Will publishers adapt the ports for Steamdeck or just drop all the job to the recycle bin?
They didn't adapt ports for Linux / Steam Deck before, they obviously won't now.
Marlock 1 Oct
Quoting: trumanmothI have successfully transferred save data (at least for Octopath Traveler) by exporting from Google Takeout, downloading to my Steam Deck and renaming the save files to match the local file names. Achievements are lost, but at least 60hrs of progress isn’t.
You can edit steam achievements with this tool:

SAM - Steam Achievement Manager
https://www.gamingonlinux.com/2020/05/steam-achivement-manager-samrewritten-has-a-new-release

Technically cheating, but also technically not since you did earn them somewhere
Marlock 1 Oct
Quoting: elmapul
Quoting: Purple Library Guy
Quoting: elmapul
Quoting: Purple Library GuyPeople didn't actually have to pay a monthly fee for Stadia; it's just Google's terrible marketing made it look like they did.
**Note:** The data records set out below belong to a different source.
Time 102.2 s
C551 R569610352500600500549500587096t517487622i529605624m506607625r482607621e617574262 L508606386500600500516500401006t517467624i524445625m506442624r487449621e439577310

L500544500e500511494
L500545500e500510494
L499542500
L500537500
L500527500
google or a bunch of influencers who lied?
All I know is what I read here, and back when it was significant news Liam regularly noted both (a) that the actual deal did not require subscription, and (b) that figuring this out from anything Google were saying was nigh impossible. He opined repeatedly both that the service itself worked pretty well and was, all concerns about the fundamental nature of streaming game services aside, a decent offer, and that in his opinion Google were doing a perfectly pathetic job of selling it. Not just the bad messaging on subscription, but terrible ads and all kinds of stuff. I'm prepared to take his word.
really? i dont think it was that confusing.
instead of paying 400 dollars upfront for an ps4, and 400 dollars again for an ps4 pro, you pay just for the game, and a montly subscription if you want to play in 4k.
with 10 dollars per month, it would take 40 months to reach the price of an ps4, 3 years and 4 mounths is almost the entire generation.
and while you do that you get exclusive discounts and some games as part of the deal.
dont seems like a bad deal for me, unless they rise the price or shutdown the service and you lose your games without a refund, that is the part that google should make more clear.

google didnt fail to comunicate that as fair as i remember, but a lot of youtubers miss interpret and repeated what they understood.
Multiplayer on the PS4 and PS5 only works if you pay a monthly/yearly subscription to PSN, so Google's pricing is actually not far away from Sony's... but a console may keep running locally if the network goes down, can be hacked into keeping function after officially EOL (eg: I bought a Nintendo Wii after EOL and had a lot of fun transfering games from official media to an SD Card)

Google killed Stadia by not going into it whole-heartedly from the start, which immediately made everyone assume they'd eventually kill it. 50% typical Google Graveyard, 50% self-fulfilling profecy.